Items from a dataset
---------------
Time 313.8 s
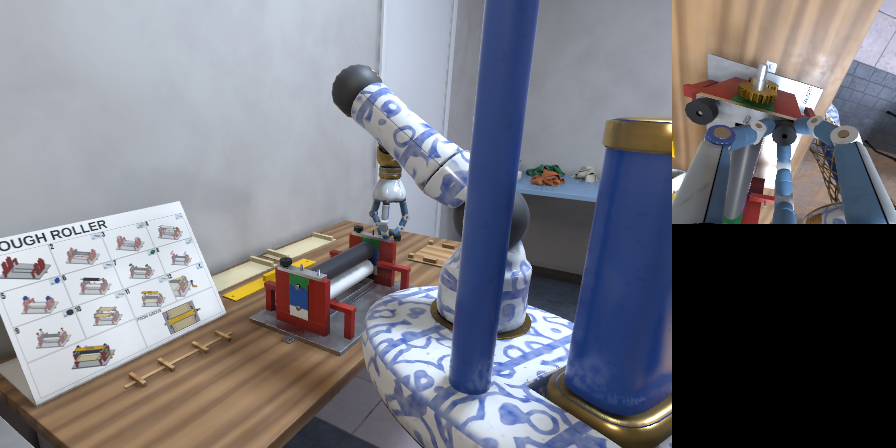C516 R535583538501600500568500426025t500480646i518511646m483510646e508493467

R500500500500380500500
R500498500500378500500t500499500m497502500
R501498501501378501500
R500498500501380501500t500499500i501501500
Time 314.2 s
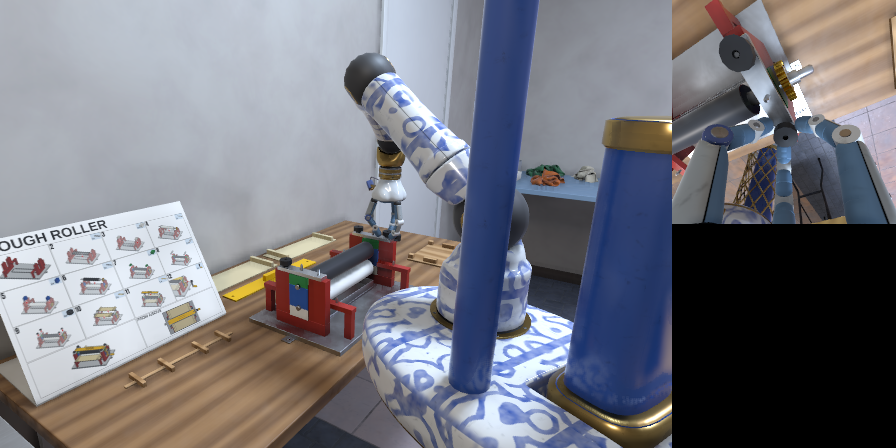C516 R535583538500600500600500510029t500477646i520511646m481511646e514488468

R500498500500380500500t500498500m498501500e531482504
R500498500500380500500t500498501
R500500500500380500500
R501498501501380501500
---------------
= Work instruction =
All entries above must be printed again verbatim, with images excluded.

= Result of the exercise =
Time 313.8 s
C516 R535583538501600500568500426025t500480646i518511646m483510646e508493467

R500500500500380500500
R500498500500378500500t500499500m497502500
R501498501501378501500
R500498500501380501500t500499500i501501500
Time 314.2 s
C516 R535583538500600500600500510029t500477646i520511646m481511646e514488468

R500498500500380500500t500498500m498501500e531482504
R500498500500380500500t500498501
R500500500500380500500
R501498501501380501500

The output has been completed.